We tend to blur those distinctions in this post-modern age, when glamour and novelty have taken an equal footing with deeper artistic values.


The issues aren’t always so simple, however. Consider guitarist Sharon Isbin, who performed, along with principals of the New York Philharmonic, this past Sunday at the 92nd Street Y. Ms. Isbin recently recorded three big concertos with the New York Philharmonic (on Warner Classics), the first guitarist ever to do so. She is a Grammy-Award winner whose repertoire ranges from the Baroque to the contemporary. She was a student and colleague of Rosalyn Tureck, the Bach specialist, and directs the guitar departments at the Juilliard School and the Aspen Music Festival. This is serious stuff.


But my alarms went off upon learning that her concert at the Y included a suite she commissioned based on songs by Joan Baez. Or that during the first week of February, Paris celebrated “Sharon Isbin Week” at the Theatre du Chatelet, at which she performed a world premiere with rock guitarist Steve Vai (she also had a bestselling recording called “Journey to the Amazon,” with Brazilian percussionist Thiago de Mello and saxophonist Paul Winter). And that her next career move will be a guest appearance this March on “The L Word,” Showtime’s series based on the social lives of lesbians.


“I’ve never been forced to do anything for the sake of career,” she told me. “Don’t forget, when I started doing so-called crossover music-it was back in the 1980s-‘crossover’ was considered a dirty word. Nobody wanted to do it. It was actually viewed as potentially damaging to a career.” It has proved to be anything but.


“It’s about being open to new experiences and being curious about the world,” she said of her decisions. “None of this is calculated – it all happens organically.”


Ms. Isbin began studying classical guitar at age 9 with a specialist in Italy. She had already given up the piano out of boredom after only two years of study. “The guitar was unbelievably exotic, and so unusual for an American,” she recalled. “It also felt very personal, because here was an instrument that had to be built for me, and I had to cradle it in my arms and caress it. It was a whole different sensuous experience.”


Training for classical guitarists was at that time hard to find; hence her desire to work with keyboardist Rosalyn Tureck- by all accounts, a difficult taskmaster. “I started out wanting a guide for Baroque performance practice, but it became much more than that,” she explained.


“I learned to demand of myself a kind of perfection that no one had put me through before. We spent one year on just one suite. At every lesson I thought we would move on, but we kept taking up the same movement over and over, with new levels of thought each time. She didn’t play the lute, so I was very much an active part of the process of finding solutions to the musical challenges.”

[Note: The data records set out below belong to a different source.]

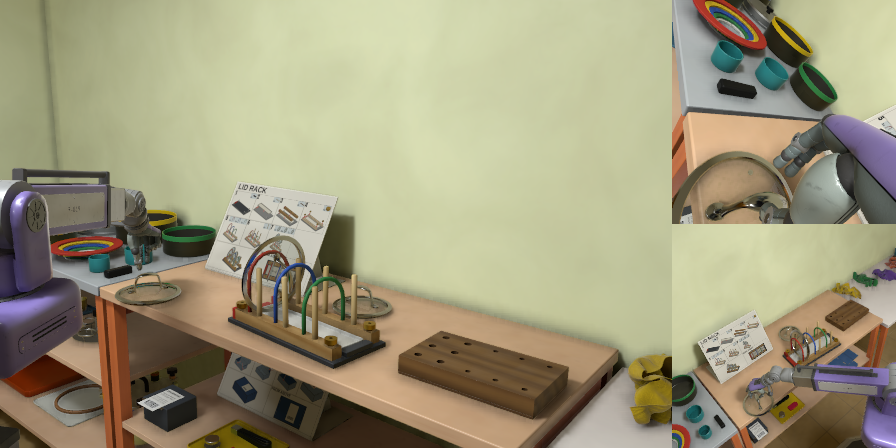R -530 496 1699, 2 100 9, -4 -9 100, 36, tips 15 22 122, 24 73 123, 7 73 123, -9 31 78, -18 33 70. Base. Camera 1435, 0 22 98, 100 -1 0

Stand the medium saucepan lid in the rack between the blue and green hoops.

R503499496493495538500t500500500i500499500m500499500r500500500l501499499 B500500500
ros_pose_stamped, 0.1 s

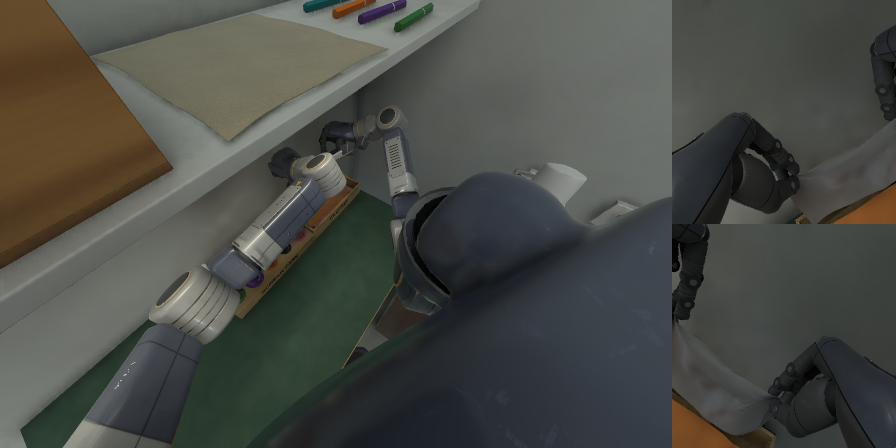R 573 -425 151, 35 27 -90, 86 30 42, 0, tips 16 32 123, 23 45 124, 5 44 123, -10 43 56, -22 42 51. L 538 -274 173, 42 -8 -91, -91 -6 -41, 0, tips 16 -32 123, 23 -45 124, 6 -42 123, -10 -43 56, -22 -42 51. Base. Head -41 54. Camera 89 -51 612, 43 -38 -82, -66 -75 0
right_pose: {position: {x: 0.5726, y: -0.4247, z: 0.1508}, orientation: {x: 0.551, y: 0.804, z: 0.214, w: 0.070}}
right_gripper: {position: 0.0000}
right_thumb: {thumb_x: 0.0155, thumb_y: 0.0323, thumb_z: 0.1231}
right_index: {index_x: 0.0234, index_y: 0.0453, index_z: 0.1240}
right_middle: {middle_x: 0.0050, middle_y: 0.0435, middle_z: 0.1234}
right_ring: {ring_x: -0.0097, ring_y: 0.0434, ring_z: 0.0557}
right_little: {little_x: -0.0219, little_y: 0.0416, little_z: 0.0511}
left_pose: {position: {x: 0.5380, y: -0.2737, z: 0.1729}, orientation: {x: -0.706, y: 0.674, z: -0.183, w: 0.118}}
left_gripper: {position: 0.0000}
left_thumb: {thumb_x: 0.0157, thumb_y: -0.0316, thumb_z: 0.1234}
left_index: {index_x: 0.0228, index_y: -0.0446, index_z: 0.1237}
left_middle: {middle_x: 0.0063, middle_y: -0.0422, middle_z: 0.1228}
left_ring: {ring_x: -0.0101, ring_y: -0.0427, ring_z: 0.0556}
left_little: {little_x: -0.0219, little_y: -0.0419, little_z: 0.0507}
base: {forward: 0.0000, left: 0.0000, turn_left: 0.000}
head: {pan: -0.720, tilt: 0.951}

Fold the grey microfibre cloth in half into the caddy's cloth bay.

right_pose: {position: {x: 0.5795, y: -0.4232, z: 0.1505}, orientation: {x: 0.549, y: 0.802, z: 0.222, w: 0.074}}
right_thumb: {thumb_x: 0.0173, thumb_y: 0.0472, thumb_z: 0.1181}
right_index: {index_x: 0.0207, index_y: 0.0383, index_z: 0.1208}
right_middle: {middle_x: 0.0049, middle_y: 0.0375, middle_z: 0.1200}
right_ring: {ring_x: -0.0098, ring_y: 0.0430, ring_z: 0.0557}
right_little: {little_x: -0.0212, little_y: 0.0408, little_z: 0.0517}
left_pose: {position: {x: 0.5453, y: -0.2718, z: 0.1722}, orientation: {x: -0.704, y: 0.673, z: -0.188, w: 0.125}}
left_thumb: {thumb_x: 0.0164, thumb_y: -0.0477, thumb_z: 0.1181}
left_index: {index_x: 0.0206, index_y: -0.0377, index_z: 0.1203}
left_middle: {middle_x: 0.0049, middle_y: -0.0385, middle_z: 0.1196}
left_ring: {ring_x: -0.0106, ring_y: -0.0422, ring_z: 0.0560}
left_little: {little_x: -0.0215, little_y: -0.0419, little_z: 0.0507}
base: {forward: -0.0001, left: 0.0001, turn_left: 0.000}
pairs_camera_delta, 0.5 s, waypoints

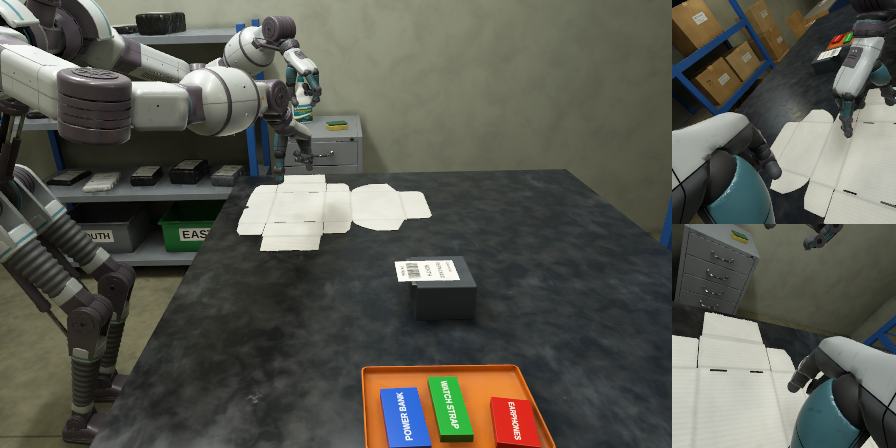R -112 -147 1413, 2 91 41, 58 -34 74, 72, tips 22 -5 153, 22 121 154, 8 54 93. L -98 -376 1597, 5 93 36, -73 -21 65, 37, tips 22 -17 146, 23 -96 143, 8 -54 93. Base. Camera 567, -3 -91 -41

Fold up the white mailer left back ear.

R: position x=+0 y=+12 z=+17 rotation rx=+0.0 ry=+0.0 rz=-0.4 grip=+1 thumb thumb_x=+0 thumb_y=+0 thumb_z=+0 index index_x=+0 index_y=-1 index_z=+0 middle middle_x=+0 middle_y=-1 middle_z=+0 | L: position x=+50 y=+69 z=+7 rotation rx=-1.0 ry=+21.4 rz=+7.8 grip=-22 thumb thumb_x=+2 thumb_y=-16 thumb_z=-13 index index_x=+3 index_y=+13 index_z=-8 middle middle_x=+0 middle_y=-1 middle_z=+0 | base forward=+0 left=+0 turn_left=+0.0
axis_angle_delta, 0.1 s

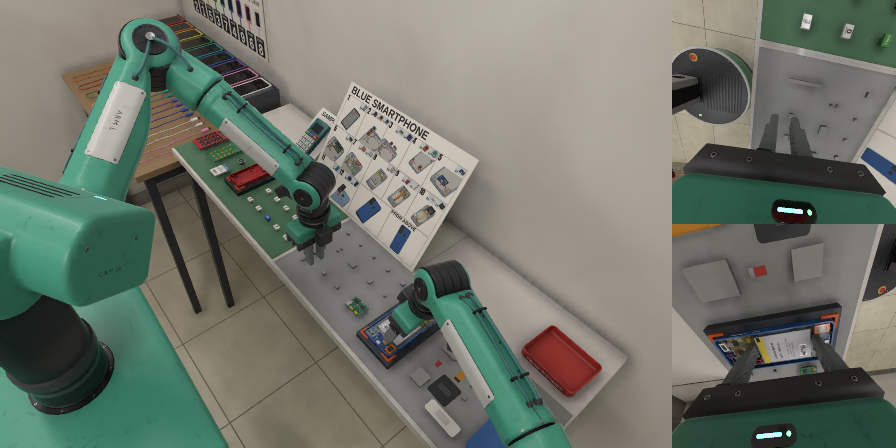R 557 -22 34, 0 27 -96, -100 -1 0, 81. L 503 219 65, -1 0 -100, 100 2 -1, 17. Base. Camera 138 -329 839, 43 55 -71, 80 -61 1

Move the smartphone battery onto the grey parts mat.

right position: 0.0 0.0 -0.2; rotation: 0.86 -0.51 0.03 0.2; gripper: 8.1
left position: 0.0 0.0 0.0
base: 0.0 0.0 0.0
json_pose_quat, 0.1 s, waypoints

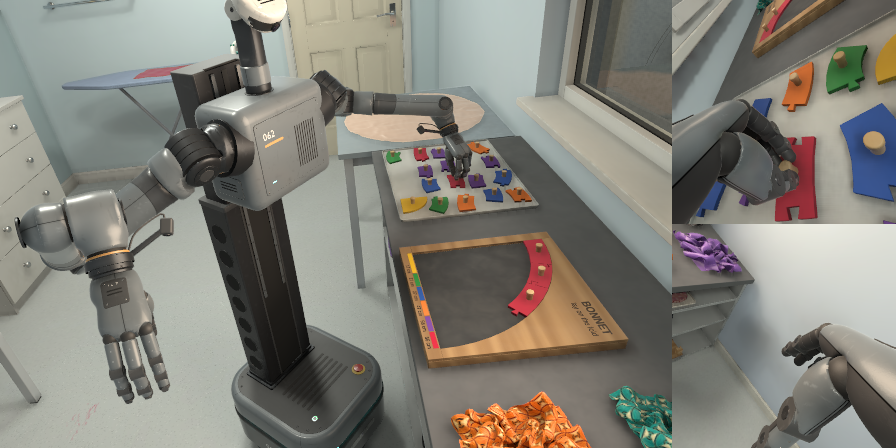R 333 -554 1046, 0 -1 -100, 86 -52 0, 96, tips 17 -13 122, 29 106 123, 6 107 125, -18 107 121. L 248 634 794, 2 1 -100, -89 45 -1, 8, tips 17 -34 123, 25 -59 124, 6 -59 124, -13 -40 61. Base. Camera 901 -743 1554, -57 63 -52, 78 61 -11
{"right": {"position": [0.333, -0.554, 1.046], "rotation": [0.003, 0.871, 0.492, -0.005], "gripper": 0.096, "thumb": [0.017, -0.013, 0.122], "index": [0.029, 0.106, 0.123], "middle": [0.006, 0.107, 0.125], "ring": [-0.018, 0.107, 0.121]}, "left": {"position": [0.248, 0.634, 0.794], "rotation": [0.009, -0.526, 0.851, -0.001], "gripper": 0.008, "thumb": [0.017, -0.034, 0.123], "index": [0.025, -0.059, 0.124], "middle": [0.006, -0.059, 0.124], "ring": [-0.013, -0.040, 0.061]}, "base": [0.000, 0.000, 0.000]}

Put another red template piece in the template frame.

Her invitation to appear on “The L Word” came about because she liked the show and submitted some of her recordings at the urgings of friends. Meanwhile, the producers needed a musician for a scene that takes place in a club. They were so taken with her performance that she ended up with speaking lines as well.


At Sunday evening’s concert, she showed an ease and warmth in the music making, with a marvelous command of color and of dynamic shape. Throughout a program of Vivaldi, Albinoni, Rodrigo, and de Falla, the atmosphere was intimate and controlled, without a hint of flashiness. Indeed, Kaufmann Concert Hall seemed to take on the air of someone’s living room. The “Joan Baez Suite,” arranged by the late John Duarte, was actually a pleasant surprise, slyly incorporated elements of Purcell, Schubert and the blues. And the closing Boccherini Quintet for Guitar and Strings was charmingly evocative of the Madrid in which he had composed some of his best known early works.


This chamber performance was clearly the flip side of her recent Paris adventure. And say what you will about the dangers of glamour and popular appeal, Sharon Isbin is one artist whose natural endowments are worth celebrating.